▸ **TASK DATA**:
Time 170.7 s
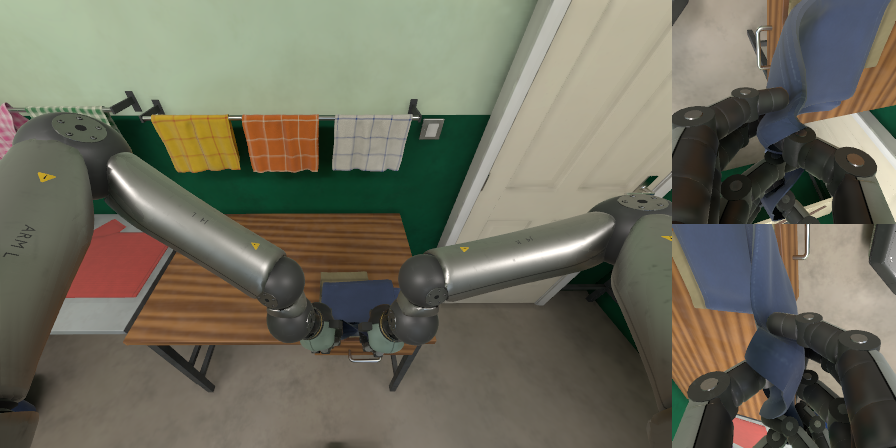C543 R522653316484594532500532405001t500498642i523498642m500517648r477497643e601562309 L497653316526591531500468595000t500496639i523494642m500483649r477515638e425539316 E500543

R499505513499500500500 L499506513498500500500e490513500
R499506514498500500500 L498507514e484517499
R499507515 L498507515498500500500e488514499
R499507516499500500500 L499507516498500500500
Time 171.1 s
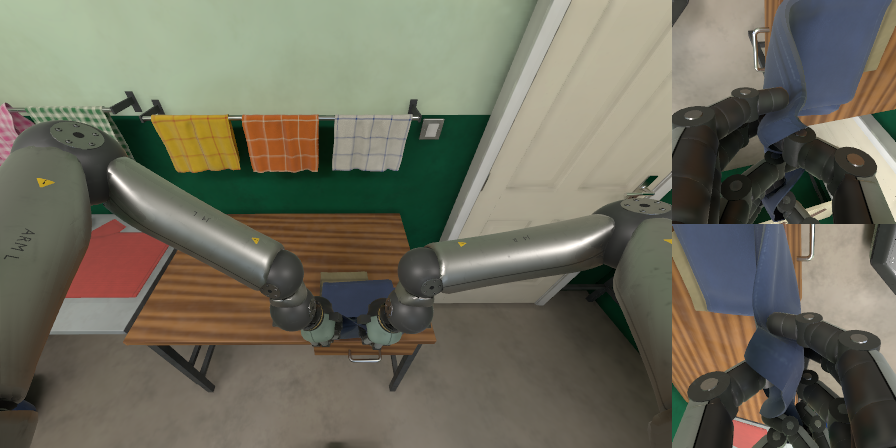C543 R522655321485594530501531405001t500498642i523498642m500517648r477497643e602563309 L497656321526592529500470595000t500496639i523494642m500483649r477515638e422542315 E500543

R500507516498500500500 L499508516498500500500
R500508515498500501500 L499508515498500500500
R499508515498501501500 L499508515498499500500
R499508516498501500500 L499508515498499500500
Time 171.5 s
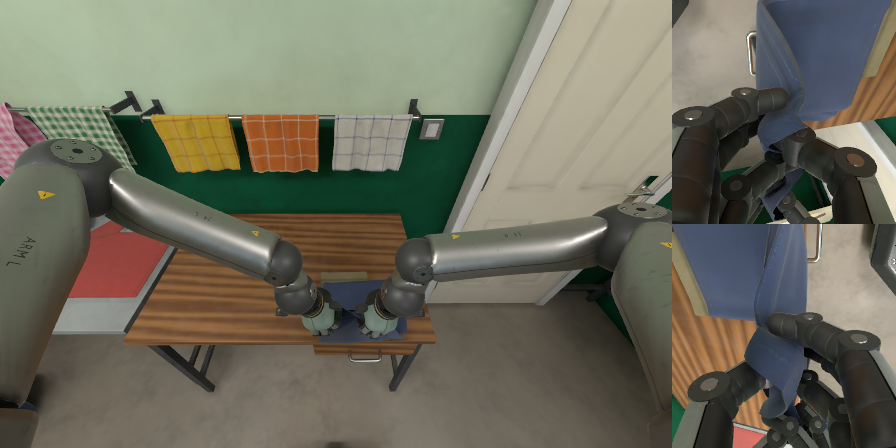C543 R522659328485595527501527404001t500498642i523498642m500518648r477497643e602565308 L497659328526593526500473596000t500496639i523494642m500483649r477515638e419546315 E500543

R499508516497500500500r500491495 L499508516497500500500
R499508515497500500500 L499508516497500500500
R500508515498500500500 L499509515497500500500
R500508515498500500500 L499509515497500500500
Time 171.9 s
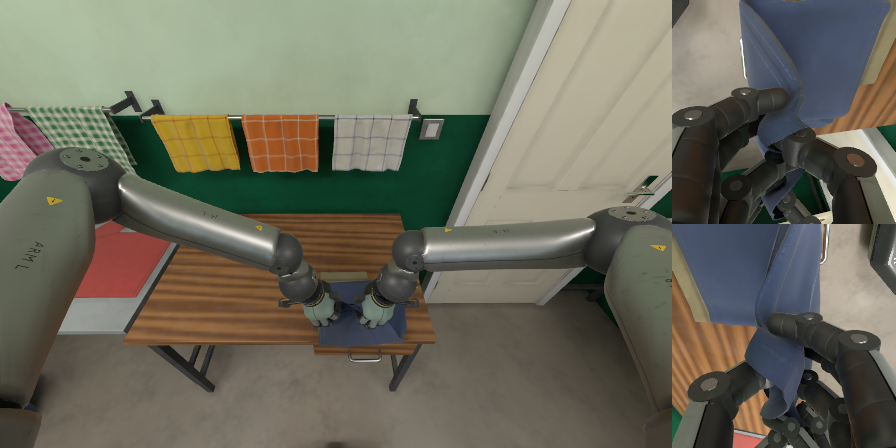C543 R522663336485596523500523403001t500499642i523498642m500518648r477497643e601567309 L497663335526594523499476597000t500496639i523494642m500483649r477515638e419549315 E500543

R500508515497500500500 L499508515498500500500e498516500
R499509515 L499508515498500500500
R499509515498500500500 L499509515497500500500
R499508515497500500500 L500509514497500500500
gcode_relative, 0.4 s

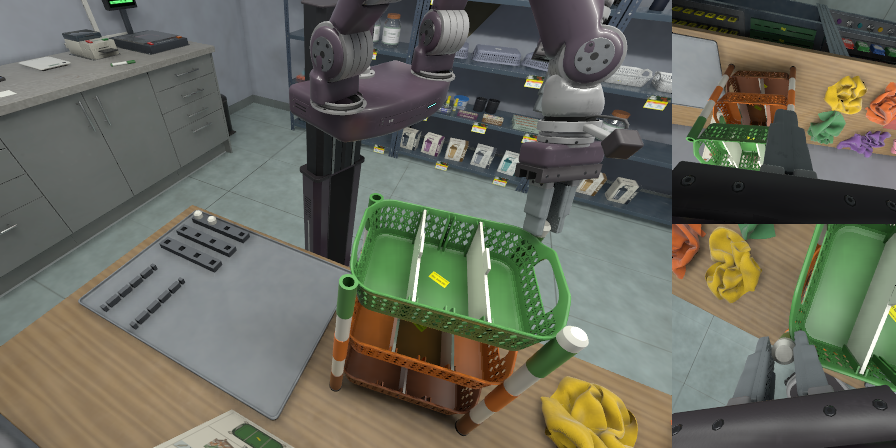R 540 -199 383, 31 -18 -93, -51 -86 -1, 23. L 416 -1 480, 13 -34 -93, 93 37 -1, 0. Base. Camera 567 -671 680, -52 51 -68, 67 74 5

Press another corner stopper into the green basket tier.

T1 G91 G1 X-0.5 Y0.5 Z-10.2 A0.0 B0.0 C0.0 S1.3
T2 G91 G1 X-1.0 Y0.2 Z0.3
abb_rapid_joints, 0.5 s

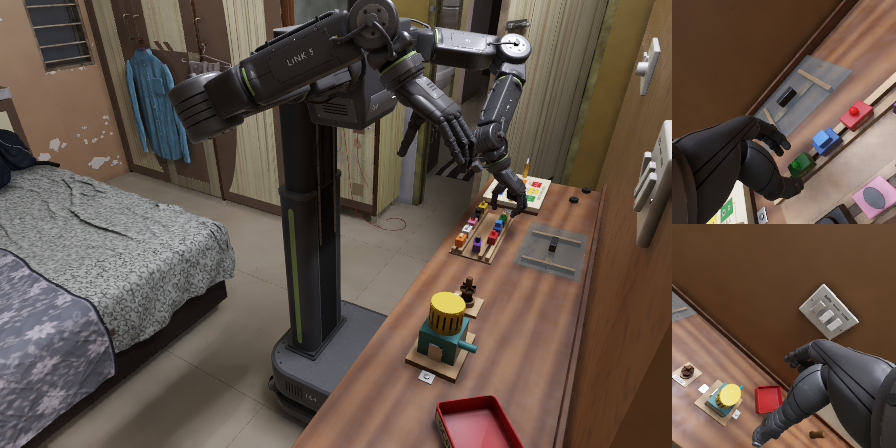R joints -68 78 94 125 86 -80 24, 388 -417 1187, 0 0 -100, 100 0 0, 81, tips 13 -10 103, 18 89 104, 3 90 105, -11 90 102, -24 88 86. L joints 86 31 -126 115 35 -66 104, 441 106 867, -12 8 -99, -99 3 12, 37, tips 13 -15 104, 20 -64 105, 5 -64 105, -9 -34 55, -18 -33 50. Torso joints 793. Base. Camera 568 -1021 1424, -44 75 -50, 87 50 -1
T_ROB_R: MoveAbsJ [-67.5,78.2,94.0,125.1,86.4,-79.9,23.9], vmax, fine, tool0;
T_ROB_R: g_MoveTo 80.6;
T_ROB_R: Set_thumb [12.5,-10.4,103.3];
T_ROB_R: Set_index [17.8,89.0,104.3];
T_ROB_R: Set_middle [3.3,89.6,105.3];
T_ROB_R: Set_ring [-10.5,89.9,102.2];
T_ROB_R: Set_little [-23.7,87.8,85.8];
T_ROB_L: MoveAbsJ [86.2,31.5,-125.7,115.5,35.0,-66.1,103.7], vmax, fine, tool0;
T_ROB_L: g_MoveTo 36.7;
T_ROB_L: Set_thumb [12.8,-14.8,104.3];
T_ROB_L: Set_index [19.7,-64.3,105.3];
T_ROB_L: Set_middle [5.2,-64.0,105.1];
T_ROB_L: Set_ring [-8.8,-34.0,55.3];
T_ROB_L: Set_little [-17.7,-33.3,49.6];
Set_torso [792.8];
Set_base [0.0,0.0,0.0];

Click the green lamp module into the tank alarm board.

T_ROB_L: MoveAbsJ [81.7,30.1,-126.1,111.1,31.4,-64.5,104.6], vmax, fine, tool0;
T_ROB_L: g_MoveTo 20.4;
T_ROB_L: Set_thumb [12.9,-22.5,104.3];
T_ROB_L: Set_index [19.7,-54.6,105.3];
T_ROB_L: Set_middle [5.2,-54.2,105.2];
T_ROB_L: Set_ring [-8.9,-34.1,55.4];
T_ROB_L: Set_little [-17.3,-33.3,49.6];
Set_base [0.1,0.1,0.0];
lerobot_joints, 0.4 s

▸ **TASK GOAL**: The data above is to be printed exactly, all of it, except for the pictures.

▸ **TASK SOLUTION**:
Time 170.7 s
C543 R522653316484594532500532405001t500498642i523498642m500517648r477497643e601562309 L497653316526591531500468595000t500496639i523494642m500483649r477515638e425539316 E500543

R499505513499500500500 L499506513498500500500e490513500
R499506514498500500500 L498507514e484517499
R499507515 L498507515498500500500e488514499
R499507516499500500500 L499507516498500500500
Time 171.1 s
C543 R522655321485594530501531405001t500498642i523498642m500517648r477497643e602563309 L497656321526592529500470595000t500496639i523494642m500483649r477515638e422542315 E500543

R500507516498500500500 L499508516498500500500
R500508515498500501500 L499508515498500500500
R499508515498501501500 L499508515498499500500
R499508516498501500500 L499508515498499500500
Time 171.5 s
C543 R522659328485595527501527404001t500498642i523498642m500518648r477497643e602565308 L497659328526593526500473596000t500496639i523494642m500483649r477515638e419546315 E500543

R499508516497500500500r500491495 L499508516497500500500
R499508515497500500500 L499508516497500500500
R500508515498500500500 L499509515497500500500
R500508515498500500500 L499509515497500500500
Time 171.9 s
C543 R522663336485596523500523403001t500499642i523498642m500518648r477497643e601567309 L497663335526594523499476597000t500496639i523494642m500483649r477515638e419549315 E500543

R500508515497500500500 L499508515498500500500e498516500
R499509515 L499508515498500500500
R499509515498500500500 L499509515497500500500
R499508515497500500500 L500509514497500500500
gcode_relative, 0.4 s

R 540 -199 383, 31 -18 -93, -51 -86 -1, 23. L 416 -1 480, 13 -34 -93, 93 37 -1, 0. Base. Camera 567 -671 680, -52 51 -68, 67 74 5

Press another corner stopper into the green basket tier.

T1 G91 G1 X-0.5 Y0.5 Z-10.2 A0.0 B0.0 C0.0 S1.3
T2 G91 G1 X-1.0 Y0.2 Z0.3
abb_rapid_joints, 0.5 s

R joints -68 78 94 125 86 -80 24, 388 -417 1187, 0 0 -100, 100 0 0, 81, tips 13 -10 103, 18 89 104, 3 90 105, -11 90 102, -24 88 86. L joints 86 31 -126 115 35 -66 104, 441 106 867, -12 8 -99, -99 3 12, 37, tips 13 -15 104, 20 -64 105, 5 -64 105, -9 -34 55, -18 -33 50. Torso joints 793. Base. Camera 568 -1021 1424, -44 75 -50, 87 50 -1
T_ROB_R: MoveAbsJ [-67.5,78.2,94.0,125.1,86.4,-79.9,23.9], vmax, fine, tool0;
T_ROB_R: g_MoveTo 80.6;
T_ROB_R: Set_thumb [12.5,-10.4,103.3];
T_ROB_R: Set_index [17.8,89.0,104.3];
T_ROB_R: Set_middle [3.3,89.6,105.3];
T_ROB_R: Set_ring [-10.5,89.9,102.2];
T_ROB_R: Set_little [-23.7,87.8,85.8];
T_ROB_L: MoveAbsJ [86.2,31.5,-125.7,115.5,35.0,-66.1,103.7], vmax, fine, tool0;
T_ROB_L: g_MoveTo 36.7;
T_ROB_L: Set_thumb [12.8,-14.8,104.3];
T_ROB_L: Set_index [19.7,-64.3,105.3];
T_ROB_L: Set_middle [5.2,-64.0,105.1];
T_ROB_L: Set_ring [-8.8,-34.0,55.3];
T_ROB_L: Set_little [-17.7,-33.3,49.6];
Set_torso [792.8];
Set_base [0.0,0.0,0.0];

Click the green lamp module into the tank alarm board.

T_ROB_L: MoveAbsJ [81.7,30.1,-126.1,111.1,31.4,-64.5,104.6], vmax, fine, tool0;
T_ROB_L: g_MoveTo 20.4;
T_ROB_L: Set_thumb [12.9,-22.5,104.3];
T_ROB_L: Set_index [19.7,-54.6,105.3];
T_ROB_L: Set_middle [5.2,-54.2,105.2];
T_ROB_L: Set_ring [-8.9,-34.1,55.4];
T_ROB_L: Set_little [-17.3,-33.3,49.6];
Set_base [0.1,0.1,0.0];
lerobot_joints, 0.4 s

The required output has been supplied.